Execute multiple tool calls concurrently:

from arcadepy import AsyncArcade
import asyncio

async def batch_process():
    client = AsyncArcade()
    user_id = "user@example.com"

    tasks = [
        client.tools.execute(
            tool_name="MyToolkit.FetchApiData",
            input={"endpoint": f"/v1/users/{user_id}"},
            user_id=user_id
        )
        for user_id in range(1, 11)
    ]

    results = await asyncio.gather(*tasks)
    return [r.output.value for r in results]

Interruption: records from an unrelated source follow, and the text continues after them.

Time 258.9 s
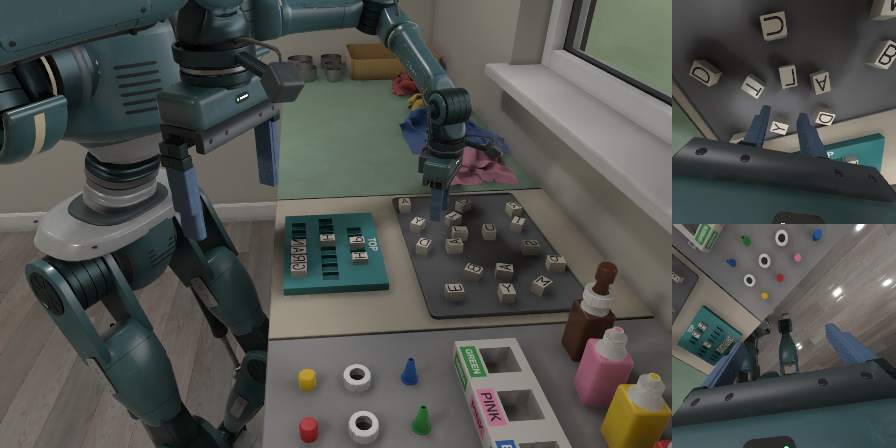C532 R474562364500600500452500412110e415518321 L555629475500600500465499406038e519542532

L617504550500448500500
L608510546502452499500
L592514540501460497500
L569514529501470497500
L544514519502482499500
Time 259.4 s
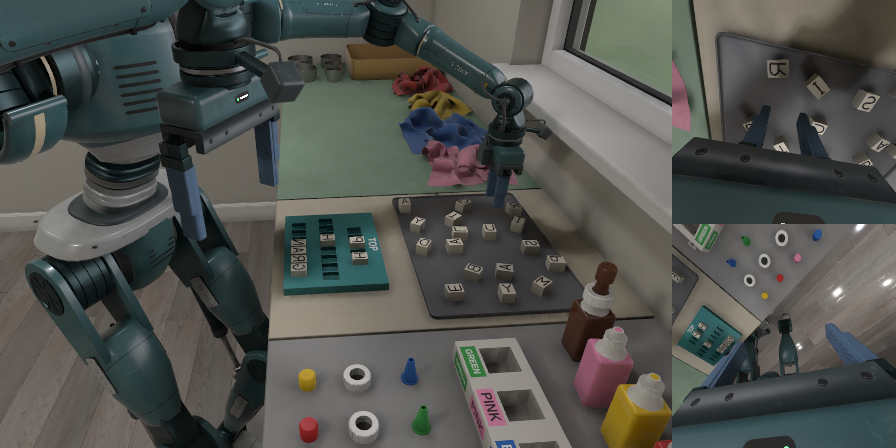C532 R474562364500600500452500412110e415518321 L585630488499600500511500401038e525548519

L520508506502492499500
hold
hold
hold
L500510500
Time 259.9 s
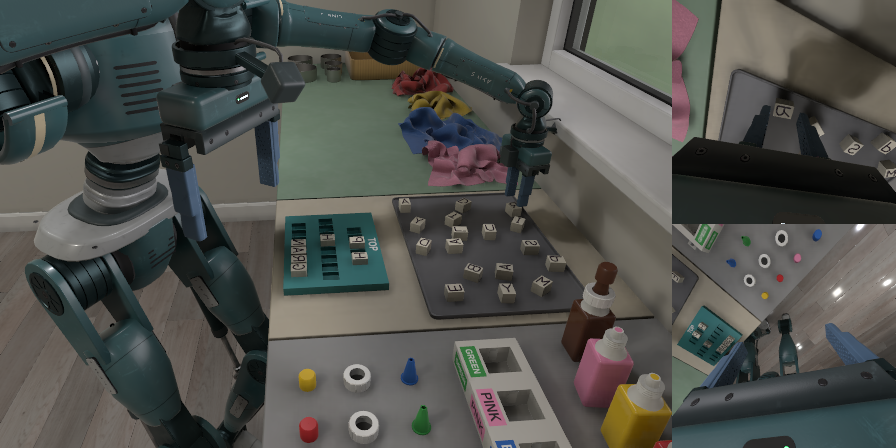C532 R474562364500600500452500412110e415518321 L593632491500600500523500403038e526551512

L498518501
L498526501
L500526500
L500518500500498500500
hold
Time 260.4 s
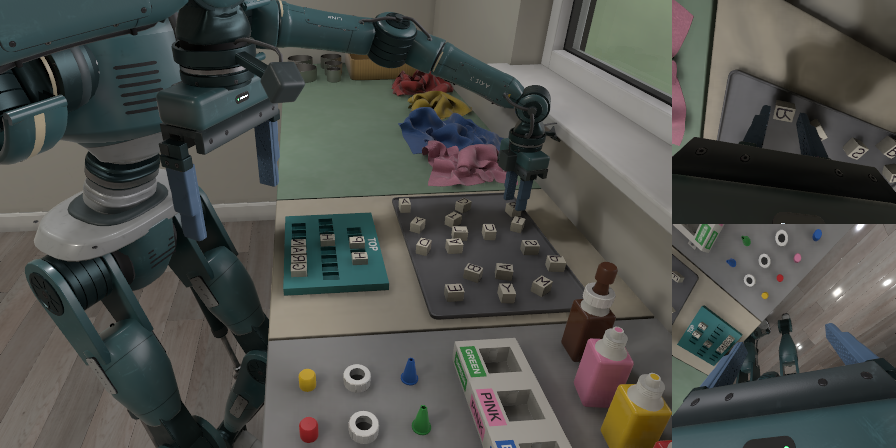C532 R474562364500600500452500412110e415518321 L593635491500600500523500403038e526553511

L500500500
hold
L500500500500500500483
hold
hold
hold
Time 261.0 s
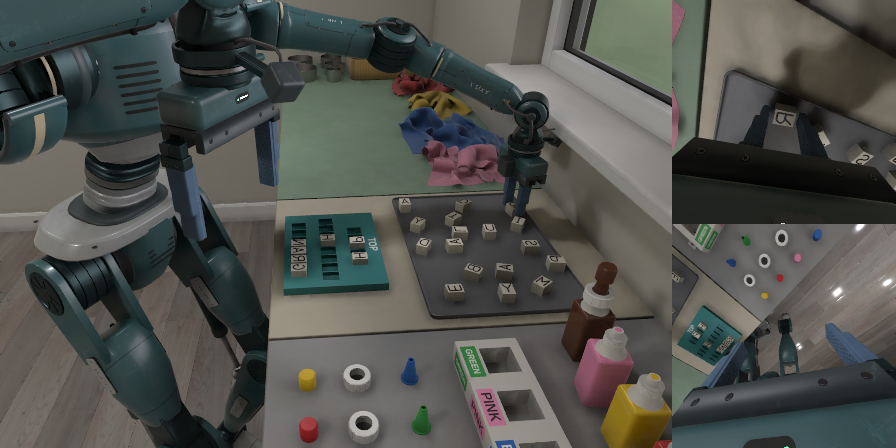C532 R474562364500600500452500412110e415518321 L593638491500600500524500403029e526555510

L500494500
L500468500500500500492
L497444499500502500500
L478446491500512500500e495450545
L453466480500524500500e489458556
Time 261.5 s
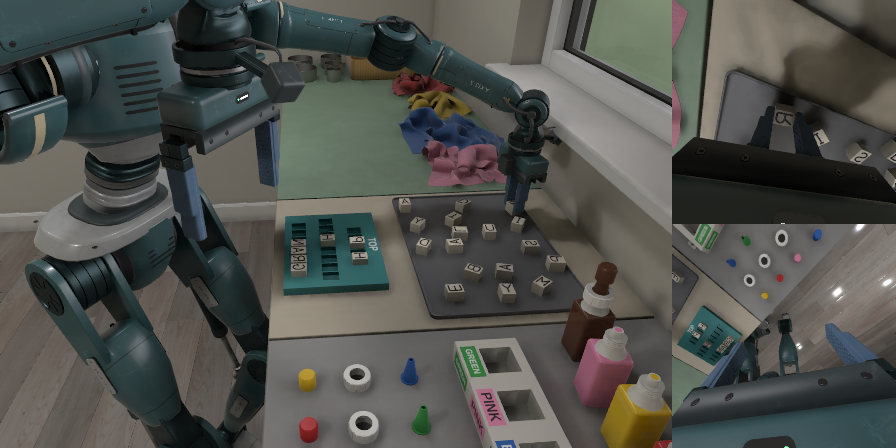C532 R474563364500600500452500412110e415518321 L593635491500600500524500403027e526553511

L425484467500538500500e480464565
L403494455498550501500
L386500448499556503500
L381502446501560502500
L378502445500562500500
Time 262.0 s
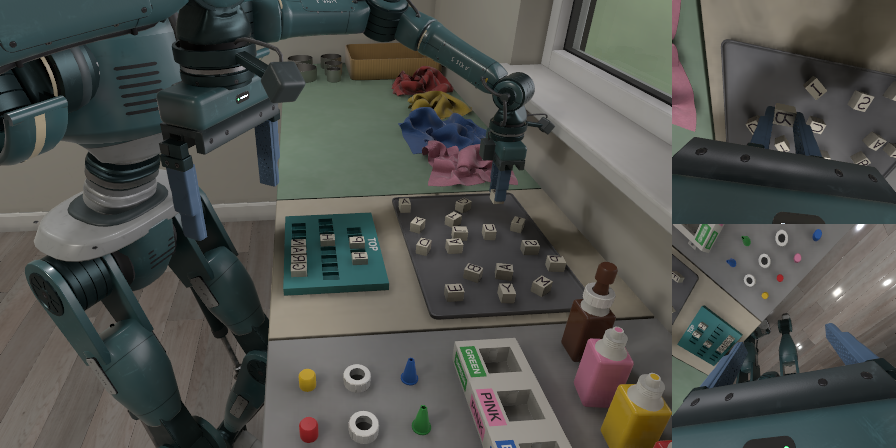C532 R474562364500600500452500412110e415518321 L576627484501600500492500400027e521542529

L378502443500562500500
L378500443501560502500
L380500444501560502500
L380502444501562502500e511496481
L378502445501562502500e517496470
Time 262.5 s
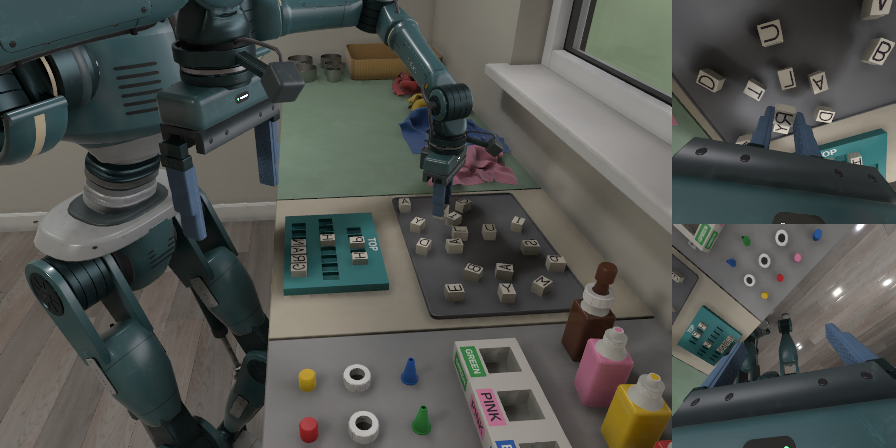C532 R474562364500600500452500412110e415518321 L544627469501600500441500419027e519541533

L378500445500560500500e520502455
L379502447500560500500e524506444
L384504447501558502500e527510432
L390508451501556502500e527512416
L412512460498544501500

data = asyncio.run(batch_process())

Deploy to Production

Cloud Deployment

Deploy toolkits to Arcade Cloud using Arcade Deploy:

arcade deploy

Create a worker.toml configuration:

[[worker]]
[worker.config]
id = "my-worker"
secret = "your_worker_secret"

[worker.local_source]
packages = ["./my_toolkit"]

Arcade handles hosting, load balancing, and monitoring.

Self-Hosted Deployment

Run Arcade Engine with custom tools in your infrastructure:

# docker-compose.yml
version: '3.8'
services:
  arcade-engine:
    image: ghcr.io/arcadeai/engine:latest
    environment:
      - ARCADE_API_KEY=${ARCADE_API_KEY}
    ports:
      - "9099:9099"

  custom-worker:
    build: ./my_toolkit
    environment:
      - ARCADE_WORKER_SECRET=${WORKER_SECRET}
    ports:
      - "8002:8002"

Learn more about local deployment.

Test and Evaluate Tools

Write Evaluations

Create test suites for custom tools:

# evals/eval_my_toolkit.py
import pytest
from arcade.sdk.eval import ToolEvaluation

@pytest.mark.asyncio
async def test_process_data():
    eval = ToolEvaluation(
        tool_name="MyToolkit.ProcessData",
        inputs={
            "data_source": "test_data.csv",
            "operation": "filter",
            "parameters": {"column": "status", "value": "active"}
        },
        expected_output_type="dict"
    )

    result = await eval.run()
    assert result.success
    assert "result" in result.output

Run evaluations before deployment:

arcade evals run

More information in the evaluation guide.

Test with CLI Chat

Test tools interactively:

arcade chat --toolkit my_toolkit

This starts an interactive session where you can test tool execution with natural language prompts.

Best Practices

Tool Design

  • Use descriptive, action-oriented names
  • Provide detailed parameter descriptions
  • Return structured data (dictionaries, lists)
  • Validate inputs early
  • Handle edge cases explicitly

Security

  • Store API keys in environment variables
  • Use context.get_secret() for credentials
  • Never log authentication tokens
  • Validate user permissions before privileged operations
  • Implement rate limiting for expensive operations

Performance

  • Use async/await for I/O operations
  • Implement caching for frequently accessed data
  • Return early when possible
  • Use connection pooling for databases
  • Batch API calls when supported

Error Messages

  • Return clear, actionable error messages
  • Include relevant context in errors
  • Use appropriate error types (RetryableToolError, ToolError)
  • Log errors for debugging

Monitoring and Debugging

Access execution logs in the Arcade Dashboard:

  • Tool invocation timestamps
  • Input parameters and outputs
  • Execution duration
  • Error traces

Logs are searchable by user ID, tool name, and timestamp for 30 days.

Resources

Custom tools enable Python agents to execute real-world actions through secure, authenticated integrations. The patterns in this guide provide the foundation for building production-ready tool integrations.